UBS's Donovan said that even when the situation returns to normal in China and beyond, it may be a "new normal" because the virus could trigger lasting changes. "The long term implications of the virus are not necessarily clear," Donovan told Newsweek.

"For example, I believe that technology is gradually moving us towards localization of production (supply chains become shorter and less complicated, with more production taking place close to the final consumer).

"This would happen organically as a result of gradual change in the normal course of events. However, the coronavirus may accelerate some of the investment decisions that are required to change production patterns."

Donovan cited the 2012 Olympic Games in London as "an external event that can change working practices" because the subsequent rise in flexible working, including working from home, among the city's workers seems to be rooted in the event.
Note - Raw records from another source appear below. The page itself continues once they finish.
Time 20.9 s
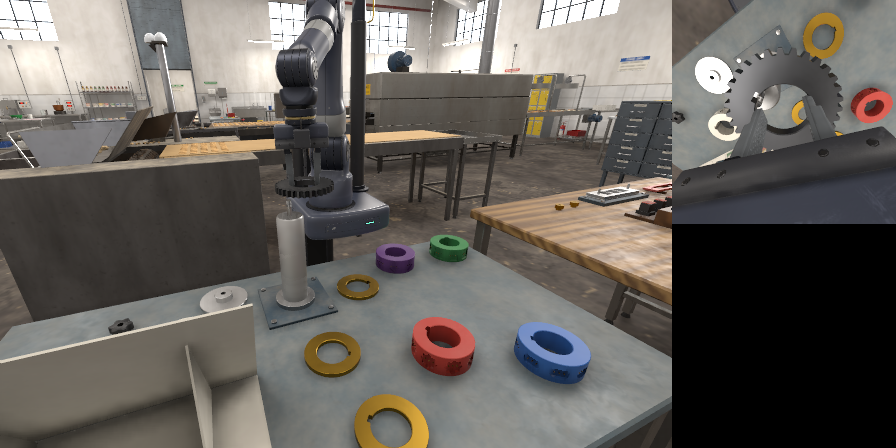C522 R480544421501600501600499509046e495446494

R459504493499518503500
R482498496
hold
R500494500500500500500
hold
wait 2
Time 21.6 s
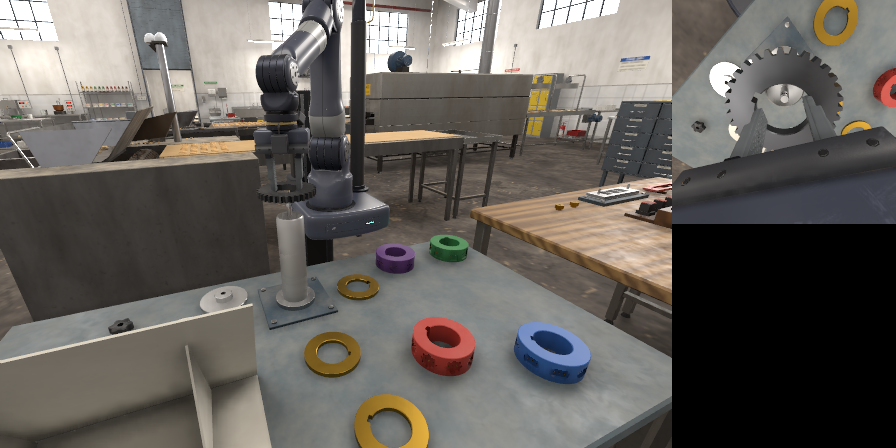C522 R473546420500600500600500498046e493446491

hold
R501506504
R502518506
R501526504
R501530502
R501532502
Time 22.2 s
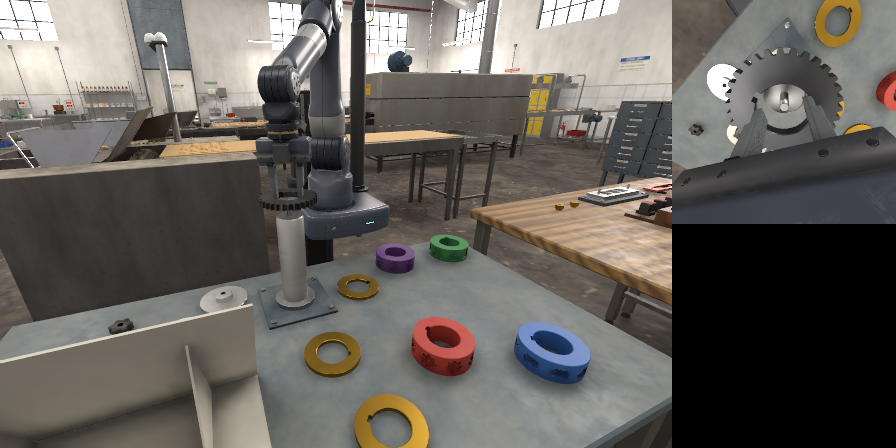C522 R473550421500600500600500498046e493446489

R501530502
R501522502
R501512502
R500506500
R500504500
"The same thing may happen with home working arising from the coronavirus," he said.

"That has long term implications for infrastructure, office density rates, and the like. Online retail tends to trend upwards as a share of overall retail, but again there are 'step increases' when something happens to push more people online–and once online people rarely come offline.

"So the way we return to economic activity after the virus is likely to be different."

Traders work through the closing minutes of trading Tuesday on the New York Stock Exchange floor on February 25, 2020 in New York City. Fueled by deepening concerns of the Coronavirus becoming a global pandemic, the stock market plunged Tuesday, with the Dow Jones Industrial Average losing almost 900 points.